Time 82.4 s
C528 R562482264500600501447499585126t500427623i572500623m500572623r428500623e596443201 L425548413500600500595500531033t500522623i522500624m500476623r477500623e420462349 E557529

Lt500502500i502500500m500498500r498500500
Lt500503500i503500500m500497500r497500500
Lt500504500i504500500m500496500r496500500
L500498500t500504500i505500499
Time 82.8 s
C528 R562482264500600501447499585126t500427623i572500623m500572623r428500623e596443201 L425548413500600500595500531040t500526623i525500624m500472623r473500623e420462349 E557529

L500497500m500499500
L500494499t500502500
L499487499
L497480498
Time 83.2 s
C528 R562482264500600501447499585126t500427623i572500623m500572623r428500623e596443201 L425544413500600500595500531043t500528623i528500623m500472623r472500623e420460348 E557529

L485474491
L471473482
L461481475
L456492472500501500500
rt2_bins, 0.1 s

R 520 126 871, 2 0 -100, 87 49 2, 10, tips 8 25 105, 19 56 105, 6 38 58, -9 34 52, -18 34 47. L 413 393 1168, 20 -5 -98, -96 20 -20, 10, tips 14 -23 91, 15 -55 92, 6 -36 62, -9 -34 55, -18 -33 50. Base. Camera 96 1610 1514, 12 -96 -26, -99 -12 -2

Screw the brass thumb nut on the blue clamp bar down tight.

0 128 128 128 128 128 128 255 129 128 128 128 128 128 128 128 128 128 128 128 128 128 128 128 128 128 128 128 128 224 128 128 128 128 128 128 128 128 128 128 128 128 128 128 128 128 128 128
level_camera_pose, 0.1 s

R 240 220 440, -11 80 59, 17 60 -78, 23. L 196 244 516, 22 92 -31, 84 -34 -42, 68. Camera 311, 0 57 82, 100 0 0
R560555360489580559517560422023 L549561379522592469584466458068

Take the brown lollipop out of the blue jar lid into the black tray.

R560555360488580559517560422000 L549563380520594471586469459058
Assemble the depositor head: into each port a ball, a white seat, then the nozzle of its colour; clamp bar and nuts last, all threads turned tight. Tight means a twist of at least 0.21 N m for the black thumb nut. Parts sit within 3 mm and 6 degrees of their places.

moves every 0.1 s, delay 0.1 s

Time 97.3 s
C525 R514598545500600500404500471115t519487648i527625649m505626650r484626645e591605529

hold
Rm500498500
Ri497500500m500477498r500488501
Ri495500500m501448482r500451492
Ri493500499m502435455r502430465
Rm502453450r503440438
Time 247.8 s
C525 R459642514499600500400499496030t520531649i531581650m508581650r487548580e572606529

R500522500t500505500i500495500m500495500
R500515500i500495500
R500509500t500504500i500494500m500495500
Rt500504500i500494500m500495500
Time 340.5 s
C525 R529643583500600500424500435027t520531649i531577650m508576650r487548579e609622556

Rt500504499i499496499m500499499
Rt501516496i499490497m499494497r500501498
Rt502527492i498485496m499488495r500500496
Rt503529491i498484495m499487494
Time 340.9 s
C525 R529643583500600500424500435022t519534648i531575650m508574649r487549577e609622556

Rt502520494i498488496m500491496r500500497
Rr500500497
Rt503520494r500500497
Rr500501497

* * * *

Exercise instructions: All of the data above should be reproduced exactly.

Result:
Time 82.4 s
C528 R562482264500600501447499585126t500427623i572500623m500572623r428500623e596443201 L425548413500600500595500531033t500522623i522500624m500476623r477500623e420462349 E557529

Lt500502500i502500500m500498500r498500500
Lt500503500i503500500m500497500r497500500
Lt500504500i504500500m500496500r496500500
L500498500t500504500i505500499
Time 82.8 s
C528 R562482264500600501447499585126t500427623i572500623m500572623r428500623e596443201 L425548413500600500595500531040t500526623i525500624m500472623r473500623e420462349 E557529

L500497500m500499500
L500494499t500502500
L499487499
L497480498
Time 83.2 s
C528 R562482264500600501447499585126t500427623i572500623m500572623r428500623e596443201 L425544413500600500595500531043t500528623i528500623m500472623r472500623e420460348 E557529

L485474491
L471473482
L461481475
L456492472500501500500
rt2_bins, 0.1 s

R 520 126 871, 2 0 -100, 87 49 2, 10, tips 8 25 105, 19 56 105, 6 38 58, -9 34 52, -18 34 47. L 413 393 1168, 20 -5 -98, -96 20 -20, 10, tips 14 -23 91, 15 -55 92, 6 -36 62, -9 -34 55, -18 -33 50. Base. Camera 96 1610 1514, 12 -96 -26, -99 -12 -2

Screw the brass thumb nut on the blue clamp bar down tight.

0 128 128 128 128 128 128 255 129 128 128 128 128 128 128 128 128 128 128 128 128 128 128 128 128 128 128 128 128 224 128 128 128 128 128 128 128 128 128 128 128 128 128 128 128 128 128 128
level_camera_pose, 0.1 s

R 240 220 440, -11 80 59, 17 60 -78, 23. L 196 244 516, 22 92 -31, 84 -34 -42, 68. Camera 311, 0 57 82, 100 0 0
R560555360489580559517560422023 L549561379522592469584466458068

Take the brown lollipop out of the blue jar lid into the black tray.

R560555360488580559517560422000 L549563380520594471586469459058
Assemble the depositor head: into each port a ball, a white seat, then the nozzle of its colour; clamp bar and nuts last, all threads turned tight. Tight means a twist of at least 0.21 N m for the black thumb nut. Parts sit within 3 mm and 6 degrees of their places.

moves every 0.1 s, delay 0.1 s

Time 97.3 s
C525 R514598545500600500404500471115t519487648i527625649m505626650r484626645e591605529

hold
Rm500498500
Ri497500500m500477498r500488501
Ri495500500m501448482r500451492
Ri493500499m502435455r502430465
Rm502453450r503440438
Time 247.8 s
C525 R459642514499600500400499496030t520531649i531581650m508581650r487548580e572606529

R500522500t500505500i500495500m500495500
R500515500i500495500
R500509500t500504500i500494500m500495500
Rt500504500i500494500m500495500
Time 340.5 s
C525 R529643583500600500424500435027t520531649i531577650m508576650r487548579e609622556

Rt500504499i499496499m500499499
Rt501516496i499490497m499494497r500501498
Rt502527492i498485496m499488495r500500496
Rt503529491i498484495m499487494
Time 340.9 s
C525 R529643583500600500424500435022t519534648i531575650m508574649r487549577e609622556

Rt502520494i498488496m500491496r500500497
Rr500500497
Rt503520494r500500497
Rr500501497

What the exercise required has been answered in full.